A stuttering boy from the other table leaned back in his mini-seat offering, “I…I…I…I w-w-w-atch movies, t-t-too.”

I wanted to move Henry from the big table to next to this awkward boy, but I took two steps back fast-forwarding my brain through middle-school and high school imagining my child.

“Is he going to be the weird kid?” I asked Jared later as I recounted the story.

“He’ll be fine,” he reassured me.

It’s hard to picture your two and a half-year-old – a boy obsessed with saying “Poop” who runs around naked with his hand up his bum – a part of a school community, having friendships and being in a classroom. My heart already hurts a little for my big boy. The girl that might say “No” to him for prom. The elementary school boys who will make fun of him for ever watching (and loving) Sophia the First and Tangled. The team he won’t make or the part in the play he won’t get.

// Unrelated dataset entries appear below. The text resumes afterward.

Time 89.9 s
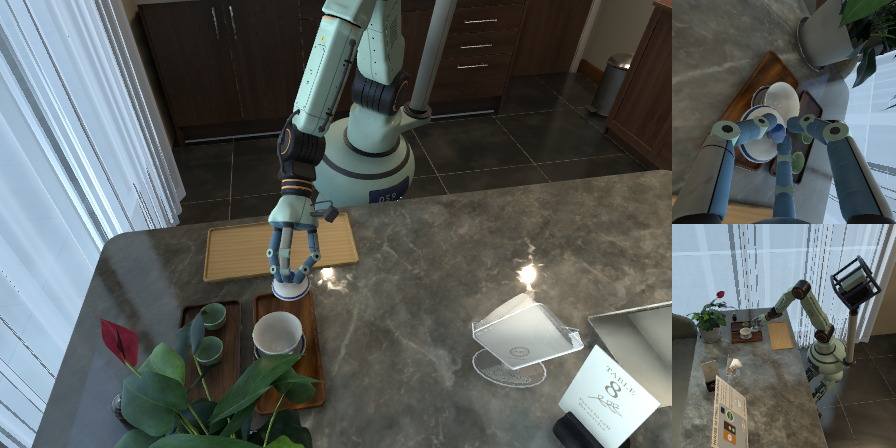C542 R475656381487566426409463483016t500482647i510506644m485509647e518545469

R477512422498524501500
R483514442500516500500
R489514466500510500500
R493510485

And the silence. The silence I’m sure I’ll get when all these things happen. I can’t imagine silence from him at this point. He tells me when he’s mad at me or nervous or thinks I’m being mean or when something is fun. He remembers everything and brings things up randomly. He is… always talking. Any quiet now is when he’s hiding behind the chair with the dry-erase board erasers making the carpet camouflaged with black smears. Or barricading himself with chairs under the kitchen table while he practices with scissors. But even then he’s snickering.

I’d thought of summer camp as a chance for him to get out of the house and for me to nap. Who knew I’d go Breakfast Club on the poor kid!?

Wednesday, June 5, 2013

Departures and Arrivals

Sunday, 15 of my girls graduated. By Monday afternoon, all 15 were moved out. That only leaves 25 girls and by this time next week, they’ll be gone, too. It was a crazy, chaotic weekend of tears, last-minute packing and flash flood warnings. The graduation ended up outside in 90% humidity. Out of the top ten students in the senior class, four of them were my girls.

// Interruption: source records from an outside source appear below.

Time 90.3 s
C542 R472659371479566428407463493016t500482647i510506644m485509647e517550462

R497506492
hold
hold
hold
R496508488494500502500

There are some I will miss (already miss) and others who left bags of trash and drawers with hairballs in their rooms. There are so many things on the “Now We Know & Can Do Better Next Year” list and while I’ve accrued some tips (I’m now an expert at mailing large boxes at a very, small post office), me thinks the end of the year will always embody a certain amount of madness. The recycling of notebooks and returning of internet chords. Room keys and broken vacuums. Passports and bags & bags & bags (& bags) of discarded hangers. Wet towels left hanging on the backs of doors like shed skins. Empty, rickety shoe racks yawning into hallways. Oozing shampoo bottles hidden under sinks, the melted remainders of rushed mornings.

The underclassmen observed the panic and, in some cases, were left to deal with the abandoned fridges or hole-punched confetti left under desks. I told them to make it easy on themselves. To pack a box every day this week and take out trash bags as they make them, using the seniors as a cautionary tale. And they nodded. But we shall see come next Monday and Tuesday if they learned anything from the past weekend.

And we shall next year if I’ve learned anything from the past year. Next year, over half the dorm will be new girls. Already we’ve started planning for the ESL program, which, in its second year, they’ve asked me to direct. Already we’re discussing the changes to our dorm structure for next year and discussing how the dorm program will look. Oh yeah, and I guess I should start preparing for Front Loader Gilbert McCannell. Although if Henry taught me anything, it’s that “preparation” isn’t applicable and any attempt at such is fairly futile.

Today, the most important thing of the summer was taken care of: the air conditioning was installed.